Paul Leao, director of continuous improvement at Ariens Company, shares insights about the manufacturer's lean intern program during the 2014 IndustryWeek Best Plants conference.

Operations: Ariens: Growing Lean Leaders from Within

July 9, 2014
Ariens' lean intern program nourishes the company's lean culture and helps develop its next generation of lean manufacturing leaders. Plant-floor employees participate in the lean internship program.  

The words "lean journey" say it all. You typically don't hear about manufacturing companies embarking on a lean "stroll" or dedicating the afternoon to becoming lean.

It's a bigger effort, a culture change. It takes time to move a company and its people from here to there. Even more, without constant nourishment and leadership, culture erodes and lean gains disappear.

Ariens Company knows this. The Brillion, Wisc.-based manufacturer of lawn-care and snow-removal equipment has been on its lean journey for more than 15 years. In that time the company has learned that growing its own people is one sure way to sustain and transfer its lean culture across the enterprise.

Lean internships is one way Ariens makes that happen.

"We Want Explorers"

Ariens' lean intern program is a six-month program for plant-floor workers, aimed at developing lean zealots and cultivating lean leaders.

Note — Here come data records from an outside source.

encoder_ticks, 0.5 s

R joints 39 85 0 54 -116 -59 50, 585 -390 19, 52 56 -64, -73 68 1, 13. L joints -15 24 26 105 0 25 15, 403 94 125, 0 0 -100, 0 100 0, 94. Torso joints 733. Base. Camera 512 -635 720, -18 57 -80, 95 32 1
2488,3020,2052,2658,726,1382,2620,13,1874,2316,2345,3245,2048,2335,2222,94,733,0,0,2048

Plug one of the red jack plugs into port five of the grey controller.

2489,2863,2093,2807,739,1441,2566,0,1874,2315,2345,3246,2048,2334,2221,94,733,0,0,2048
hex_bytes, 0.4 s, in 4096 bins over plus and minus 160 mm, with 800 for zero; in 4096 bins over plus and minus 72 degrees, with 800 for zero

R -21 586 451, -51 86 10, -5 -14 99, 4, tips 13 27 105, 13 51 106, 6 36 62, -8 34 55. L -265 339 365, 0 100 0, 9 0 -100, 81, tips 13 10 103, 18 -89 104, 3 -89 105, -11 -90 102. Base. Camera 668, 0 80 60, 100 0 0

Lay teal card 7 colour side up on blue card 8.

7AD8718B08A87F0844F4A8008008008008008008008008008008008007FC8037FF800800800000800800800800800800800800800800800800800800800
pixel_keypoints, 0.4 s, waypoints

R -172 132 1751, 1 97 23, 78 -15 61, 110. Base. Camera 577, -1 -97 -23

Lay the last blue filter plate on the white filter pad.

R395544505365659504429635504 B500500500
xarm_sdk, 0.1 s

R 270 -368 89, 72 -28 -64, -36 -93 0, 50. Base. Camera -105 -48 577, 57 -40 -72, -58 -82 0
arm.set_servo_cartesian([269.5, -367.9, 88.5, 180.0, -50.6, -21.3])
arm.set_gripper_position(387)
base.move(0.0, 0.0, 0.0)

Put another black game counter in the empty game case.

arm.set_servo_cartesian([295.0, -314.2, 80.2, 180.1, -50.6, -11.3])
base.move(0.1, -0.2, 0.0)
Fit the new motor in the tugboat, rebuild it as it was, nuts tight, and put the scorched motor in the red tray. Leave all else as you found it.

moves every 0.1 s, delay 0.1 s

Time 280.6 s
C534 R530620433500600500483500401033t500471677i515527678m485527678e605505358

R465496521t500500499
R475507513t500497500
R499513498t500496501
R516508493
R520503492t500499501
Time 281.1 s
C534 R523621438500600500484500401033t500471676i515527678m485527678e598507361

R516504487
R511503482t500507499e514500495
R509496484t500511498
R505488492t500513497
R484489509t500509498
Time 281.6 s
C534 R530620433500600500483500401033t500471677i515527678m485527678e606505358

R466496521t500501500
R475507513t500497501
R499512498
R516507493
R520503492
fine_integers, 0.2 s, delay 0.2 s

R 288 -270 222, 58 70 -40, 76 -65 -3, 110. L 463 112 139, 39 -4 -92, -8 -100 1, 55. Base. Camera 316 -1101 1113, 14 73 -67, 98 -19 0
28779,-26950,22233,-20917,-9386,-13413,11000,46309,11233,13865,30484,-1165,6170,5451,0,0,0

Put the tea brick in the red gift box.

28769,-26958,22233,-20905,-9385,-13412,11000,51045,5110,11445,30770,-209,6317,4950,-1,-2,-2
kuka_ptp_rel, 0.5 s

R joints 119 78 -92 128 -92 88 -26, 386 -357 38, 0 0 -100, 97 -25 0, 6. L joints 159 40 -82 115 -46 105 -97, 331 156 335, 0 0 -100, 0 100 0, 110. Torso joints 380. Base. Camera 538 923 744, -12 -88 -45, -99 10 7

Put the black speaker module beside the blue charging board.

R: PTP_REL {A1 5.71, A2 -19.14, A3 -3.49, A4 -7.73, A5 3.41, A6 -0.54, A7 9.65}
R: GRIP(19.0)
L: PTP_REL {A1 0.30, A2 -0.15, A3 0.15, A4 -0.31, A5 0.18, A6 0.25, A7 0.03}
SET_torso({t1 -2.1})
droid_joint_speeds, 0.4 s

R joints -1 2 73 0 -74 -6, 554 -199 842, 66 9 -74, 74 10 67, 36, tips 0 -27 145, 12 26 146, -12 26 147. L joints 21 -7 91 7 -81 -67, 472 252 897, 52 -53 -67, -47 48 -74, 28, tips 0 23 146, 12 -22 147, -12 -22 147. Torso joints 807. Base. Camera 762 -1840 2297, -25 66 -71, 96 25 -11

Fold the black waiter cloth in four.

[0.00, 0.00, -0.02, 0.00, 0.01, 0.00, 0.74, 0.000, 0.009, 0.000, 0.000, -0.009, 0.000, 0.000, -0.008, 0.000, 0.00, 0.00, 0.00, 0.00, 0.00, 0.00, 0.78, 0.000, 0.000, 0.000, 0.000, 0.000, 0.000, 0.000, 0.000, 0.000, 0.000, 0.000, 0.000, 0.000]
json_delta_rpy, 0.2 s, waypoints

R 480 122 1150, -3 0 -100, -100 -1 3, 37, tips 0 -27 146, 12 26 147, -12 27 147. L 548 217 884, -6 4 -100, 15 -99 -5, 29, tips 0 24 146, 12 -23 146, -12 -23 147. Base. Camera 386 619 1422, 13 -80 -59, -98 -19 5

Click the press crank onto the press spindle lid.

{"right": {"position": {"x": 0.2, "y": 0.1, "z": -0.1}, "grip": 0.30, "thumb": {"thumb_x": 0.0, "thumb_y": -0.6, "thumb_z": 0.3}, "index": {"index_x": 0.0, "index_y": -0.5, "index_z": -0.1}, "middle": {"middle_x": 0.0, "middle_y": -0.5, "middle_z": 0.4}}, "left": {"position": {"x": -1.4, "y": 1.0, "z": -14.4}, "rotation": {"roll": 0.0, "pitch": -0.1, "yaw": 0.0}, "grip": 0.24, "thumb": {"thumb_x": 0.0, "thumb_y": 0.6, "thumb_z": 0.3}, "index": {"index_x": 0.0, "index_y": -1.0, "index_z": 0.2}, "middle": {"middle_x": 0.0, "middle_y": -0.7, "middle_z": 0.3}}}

Paul Leao, director of continuous improvement at Ariens, describes it as the "backbone" of Ariens' lean leadership development.

He shared details of the manufacturer's lean intern program during the 2014 IndustryWeek Best Plants conference.

In brief, the lean intern program takes plant-floor workers away from their regular jobs for six months and immerses them in an intense learning environment. They learn two things, Leao says: lean and leadership.

Potential interns must apply for the position and be approved by facilities' continuous improvement managers. In choosing, managers look for active lean participants who demonstrate leadership ability and show growth potential.

"We want the explorer," said Leao. "We want people who want to be there."

Ariens is clearly serious about the program, which is highly structured. Interns sign a contract with a six-month commitment. During that time, the interns are removed from their normal jobs and are unavailable to perform them, although their wages remain with the home value stream. They are assigned to a continuous improvement manager, who acts as a mentor.

Training is Rigorous

Interns' training includes kaizen event participation (eight event minimum); one-on-one training in the form of daily mentoring, coaching and training; required reading (two book minimum); and the Ariens Oval, which Leao likened to the Ohno Circle. The Ariens Oval is about stopping and observing.

"You will be amazed at what you find out," Leao said.

Interns also are responsible for 5S audits -- not performing them, necessarily, but taking ownership of them and making sure they get done. This teaches teamwork and leadership, Leao says. They also must engage in a significant project that demonstrates a culmination of their training.

Moreover, contracts are not signed and then forgotten. They are reviewed at the start, at the midway point and then at the internship's end. Additionally, the internship program provides participants with a calendar and tools to manage their time. The calendar indicates kaizen-event weeks and illustrates where interns should have progressed in their training at the end of each month.

PMs with Paul

PMs with Paul is -- or was – a weekly meeting among Paul and the interns. (The meetings occur in the afternoon, hence the "PM." This component of the lean internships has transitioned to PMs with the continuous improvement manager.

The meetings work this way: The first half hour is informal, with interns sharing how their week went, as well as discussions about leadership.

The next 15 minutes is devoted to conversations about lessons learned and a book review. Interns must participate vocally.

"We can't have silence," Leao says. The interns are neither prisoners nor on vacation, but explorers, he emphasizes. "You have to be learning."

As an aside, he described the actions of a "vacationer": They show up without even a pencil. "We want interns to take copious notes. It likely will end badly if they don't," he says.

Additional components of the PMs include updates on progress, a look ahead, pop quizzes and training outlines.

As of early May, some 112 factory-floor workers had gone through the training; all but four graduated. Graduates are encouraged to pursue open positions if they see one they want; moreover they are highly sought after within the company.

"This is a great method to safeguard your culture and transfer your culture," Leao concluded.